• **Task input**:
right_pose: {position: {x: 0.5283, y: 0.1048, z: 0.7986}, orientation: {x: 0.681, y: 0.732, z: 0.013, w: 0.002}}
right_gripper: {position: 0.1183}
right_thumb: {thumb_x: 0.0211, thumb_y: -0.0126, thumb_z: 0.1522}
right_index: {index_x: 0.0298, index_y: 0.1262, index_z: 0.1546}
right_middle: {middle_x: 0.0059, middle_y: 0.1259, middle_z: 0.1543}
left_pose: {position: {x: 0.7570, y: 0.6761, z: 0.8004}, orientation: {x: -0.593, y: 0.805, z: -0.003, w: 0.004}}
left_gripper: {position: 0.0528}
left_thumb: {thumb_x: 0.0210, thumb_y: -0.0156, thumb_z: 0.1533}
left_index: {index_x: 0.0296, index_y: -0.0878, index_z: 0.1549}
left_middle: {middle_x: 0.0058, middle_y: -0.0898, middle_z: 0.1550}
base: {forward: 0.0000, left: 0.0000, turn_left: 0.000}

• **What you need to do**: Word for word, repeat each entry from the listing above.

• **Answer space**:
right_pose: {position: {x: 0.5283, y: 0.1048, z: 0.7986}, orientation: {x: 0.681, y: 0.732, z: 0.013, w: 0.002}}
right_gripper: {position: 0.1183}
right_thumb: {thumb_x: 0.0211, thumb_y: -0.0126, thumb_z: 0.1522}
right_index: {index_x: 0.0298, index_y: 0.1262, index_z: 0.1546}
right_middle: {middle_x: 0.0059, middle_y: 0.1259, middle_z: 0.1543}
left_pose: {position: {x: 0.7570, y: 0.6761, z: 0.8004}, orientation: {x: -0.593, y: 0.805, z: -0.003, w: 0.004}}
left_gripper: {position: 0.0528}
left_thumb: {thumb_x: 0.0210, thumb_y: -0.0156, thumb_z: 0.1533}
left_index: {index_x: 0.0296, index_y: -0.0878, index_z: 0.1549}
left_middle: {middle_x: 0.0058, middle_y: -0.0898, middle_z: 0.1550}
base: {forward: 0.0000, left: 0.0000, turn_left: 0.000}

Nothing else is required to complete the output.